When nominated into the Royal Society of Canada College of New Scholars, Artists and Scientists, one is asked to say how they will contribute to the College. During my nomination I pitched an idea for a new Interdisciplinary Research Group (IRG) on quantitative social science research policy and data infrastructure (including survey and social media methods). With the support of a few fellow members (Mark Stoddart, Karen Foster and Elizabeth Dubois) that IRG has just been provisionally approved. Now we are looking for additional members, and writing a funding application to staff some empirical work to support it. Please get in touch with me if you are an RSC College member who is interested to hear more.  A brief description follows:

Ask Canada: Toward robust data infrastructure and policy settings for quantitative social science in Canada

The landscape of quantitative social science research methods in Canada is a chaotic mix of practices and proxies both poorly understood at a system level and poorly equipped to support replicable research. This includes inadequate social science data infrastructure, inattention to policy settings to support empirical methods, and typically (bar a few fee-for-service labs) small, atomized academic teams that experience significant transaction costs in using them. Declining survey response rates drive many to work with polling firms or online modes of distribution that may compromise data quality and generalizability of insight.

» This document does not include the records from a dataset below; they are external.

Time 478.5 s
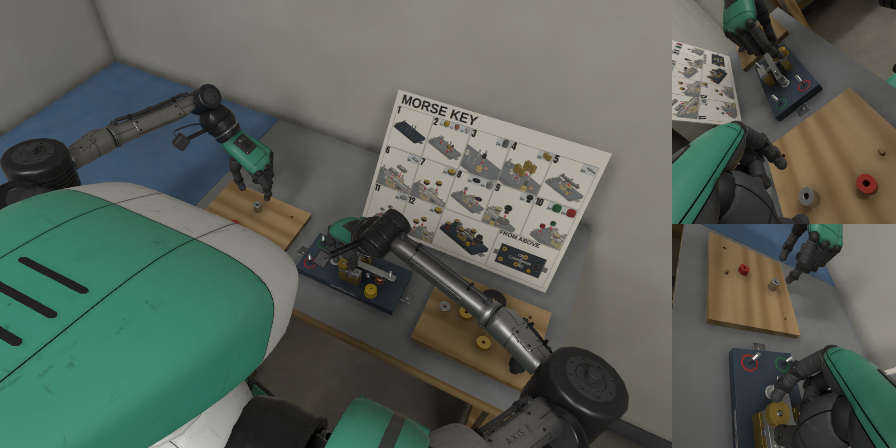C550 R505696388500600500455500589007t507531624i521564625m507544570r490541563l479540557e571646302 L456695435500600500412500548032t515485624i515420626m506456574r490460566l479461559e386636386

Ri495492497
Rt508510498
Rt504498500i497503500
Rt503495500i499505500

The UNESCO Recommendation on Open Science highlights the need to “[invest] in open science infrastructures and services”, but there is an ongoing tension globally—recognized by SDG 16 in relation to strong institutions—between high-quality, inclusive and representative data to inform decision-making and adequate protection of privacy. Open government initiatives are improving in line with global initiatives for default-open practices but Canada has thus far been focused on data repositories and access to government data and research, rather than supporting academic-led research. In fact, academic research is explicitly prohibited from accessing some resources (e.g. electoral rolls) that in comparable jurisdictions are available to their social scientists upon application. A piecemeal set of alliances and networks exist in Canada to support various aspects of social science but leave gaps in the support of quantitative social methods. This IRG will undertake literature review, expert methods, workshops and/or public surveys. By its end we will synthesize the state of quantitative social science in Canada, widely mobilize knowledge about best practices and trade-offs, and make recommendations for social science data infrastructure and public policy to foster quantitative social science research for the public interest.